There should only be one Brimfield more post after this and then I'm finished for 2015... unless we get to another show this year (July 14–19 and September 8–13). July is usually too hot and September is usually to hectic for my hard-working and overworked academic husband.
Bald ladies with attitude, makeup, and jewelry:
Another creepy Santa. Finding creepy Santas is getting to be like shooting fish in a barrel:
There was an entire tent filled with scented candles that looked like food. The fruit tray was kind of okay, but check out the pancakes with syrup and butter, and the Jello cups. There were waffles and ice cream parfaits, and much more. The aroma inside the tent was overpoweringly sweet, so I didn't linger.
Keys, keys, keys, rusty and otherwise. If you ever lost one, it might have ended up here:
Curtain tiebacks, in all your favorite flavors:
Oh, dear, Aunt Jemina, what is that thing you're holding that's pouring blood?

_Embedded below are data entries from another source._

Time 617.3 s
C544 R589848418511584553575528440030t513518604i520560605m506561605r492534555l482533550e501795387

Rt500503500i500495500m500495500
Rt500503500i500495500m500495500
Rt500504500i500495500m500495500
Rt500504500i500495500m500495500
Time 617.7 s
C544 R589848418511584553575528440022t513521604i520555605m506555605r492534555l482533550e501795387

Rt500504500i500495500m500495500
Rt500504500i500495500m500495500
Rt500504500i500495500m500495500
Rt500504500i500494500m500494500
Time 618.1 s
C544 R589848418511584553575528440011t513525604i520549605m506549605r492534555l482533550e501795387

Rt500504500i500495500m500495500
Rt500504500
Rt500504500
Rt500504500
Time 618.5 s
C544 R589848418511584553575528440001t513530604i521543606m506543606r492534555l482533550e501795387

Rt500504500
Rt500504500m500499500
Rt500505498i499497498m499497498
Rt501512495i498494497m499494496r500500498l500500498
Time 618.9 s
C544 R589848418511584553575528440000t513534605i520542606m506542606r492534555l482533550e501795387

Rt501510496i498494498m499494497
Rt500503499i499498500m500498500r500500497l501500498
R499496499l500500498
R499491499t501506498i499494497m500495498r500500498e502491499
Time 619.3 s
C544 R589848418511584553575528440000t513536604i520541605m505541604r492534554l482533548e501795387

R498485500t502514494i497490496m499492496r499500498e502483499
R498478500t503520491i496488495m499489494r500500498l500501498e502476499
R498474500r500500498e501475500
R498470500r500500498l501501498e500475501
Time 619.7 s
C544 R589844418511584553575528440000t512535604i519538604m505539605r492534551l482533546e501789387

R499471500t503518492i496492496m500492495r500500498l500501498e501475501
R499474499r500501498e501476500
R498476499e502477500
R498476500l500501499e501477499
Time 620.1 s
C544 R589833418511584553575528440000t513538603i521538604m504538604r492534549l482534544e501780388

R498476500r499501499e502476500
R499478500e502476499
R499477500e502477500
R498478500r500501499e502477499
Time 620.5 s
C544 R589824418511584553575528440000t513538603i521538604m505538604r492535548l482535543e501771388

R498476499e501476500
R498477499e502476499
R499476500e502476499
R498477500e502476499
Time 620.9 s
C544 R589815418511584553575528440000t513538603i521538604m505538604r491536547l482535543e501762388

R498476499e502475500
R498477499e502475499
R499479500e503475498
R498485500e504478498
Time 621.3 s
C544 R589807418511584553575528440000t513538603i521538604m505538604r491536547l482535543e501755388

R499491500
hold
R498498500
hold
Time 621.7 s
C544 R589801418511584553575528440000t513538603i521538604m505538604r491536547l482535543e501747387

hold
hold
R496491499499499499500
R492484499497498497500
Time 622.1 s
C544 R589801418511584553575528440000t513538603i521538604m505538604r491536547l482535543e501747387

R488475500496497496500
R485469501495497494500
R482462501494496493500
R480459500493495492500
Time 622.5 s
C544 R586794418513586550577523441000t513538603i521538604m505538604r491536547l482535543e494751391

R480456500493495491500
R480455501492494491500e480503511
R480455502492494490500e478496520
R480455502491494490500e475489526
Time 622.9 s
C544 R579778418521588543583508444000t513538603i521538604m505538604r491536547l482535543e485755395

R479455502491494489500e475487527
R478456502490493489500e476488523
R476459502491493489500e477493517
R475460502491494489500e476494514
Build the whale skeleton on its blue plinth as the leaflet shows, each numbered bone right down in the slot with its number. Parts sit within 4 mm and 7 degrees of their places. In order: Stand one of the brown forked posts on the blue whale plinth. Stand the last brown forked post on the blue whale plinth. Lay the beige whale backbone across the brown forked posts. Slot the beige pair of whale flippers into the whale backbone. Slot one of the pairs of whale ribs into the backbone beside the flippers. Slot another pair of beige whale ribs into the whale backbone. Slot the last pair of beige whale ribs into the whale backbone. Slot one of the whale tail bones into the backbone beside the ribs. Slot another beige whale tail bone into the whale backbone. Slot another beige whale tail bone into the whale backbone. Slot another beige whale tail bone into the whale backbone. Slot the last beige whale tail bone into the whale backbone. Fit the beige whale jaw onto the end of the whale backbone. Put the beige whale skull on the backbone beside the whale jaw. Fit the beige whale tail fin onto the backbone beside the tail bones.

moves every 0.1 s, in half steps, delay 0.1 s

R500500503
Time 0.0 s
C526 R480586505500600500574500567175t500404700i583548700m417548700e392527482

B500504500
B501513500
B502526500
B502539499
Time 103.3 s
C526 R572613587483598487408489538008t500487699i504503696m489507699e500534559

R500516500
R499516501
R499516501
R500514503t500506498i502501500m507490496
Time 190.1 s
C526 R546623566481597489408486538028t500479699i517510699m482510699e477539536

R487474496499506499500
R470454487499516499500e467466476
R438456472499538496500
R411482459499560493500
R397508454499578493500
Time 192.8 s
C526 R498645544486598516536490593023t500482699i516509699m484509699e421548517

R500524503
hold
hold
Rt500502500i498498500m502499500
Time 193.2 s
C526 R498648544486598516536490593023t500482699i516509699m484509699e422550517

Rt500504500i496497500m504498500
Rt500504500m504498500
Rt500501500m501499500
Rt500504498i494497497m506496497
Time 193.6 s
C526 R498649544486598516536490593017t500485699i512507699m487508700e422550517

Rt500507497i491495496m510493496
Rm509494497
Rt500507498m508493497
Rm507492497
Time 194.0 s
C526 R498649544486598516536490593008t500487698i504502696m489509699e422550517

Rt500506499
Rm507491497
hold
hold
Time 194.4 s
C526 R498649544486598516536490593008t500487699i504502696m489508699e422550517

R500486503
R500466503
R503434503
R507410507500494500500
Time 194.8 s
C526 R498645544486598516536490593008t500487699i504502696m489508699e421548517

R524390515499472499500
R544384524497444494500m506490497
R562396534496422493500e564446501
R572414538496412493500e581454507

A box of bald ladies, but not from the same tent as the other bald ladies:
I liked this sign, since I treat my liver nicely and never drink, but it still gives me bad enzyme test results:
I didn't know that phrenology was getting popular again:
I shot this from the car as we leaving — or trying to, since traffic was heavy. What's better than the Blues Brothers, the Statue of Liberty and Bruce Lee, together at last?
Answer: The Blues Brothers, the Statue of Liberty, Bruce Lee, and a life-size pig.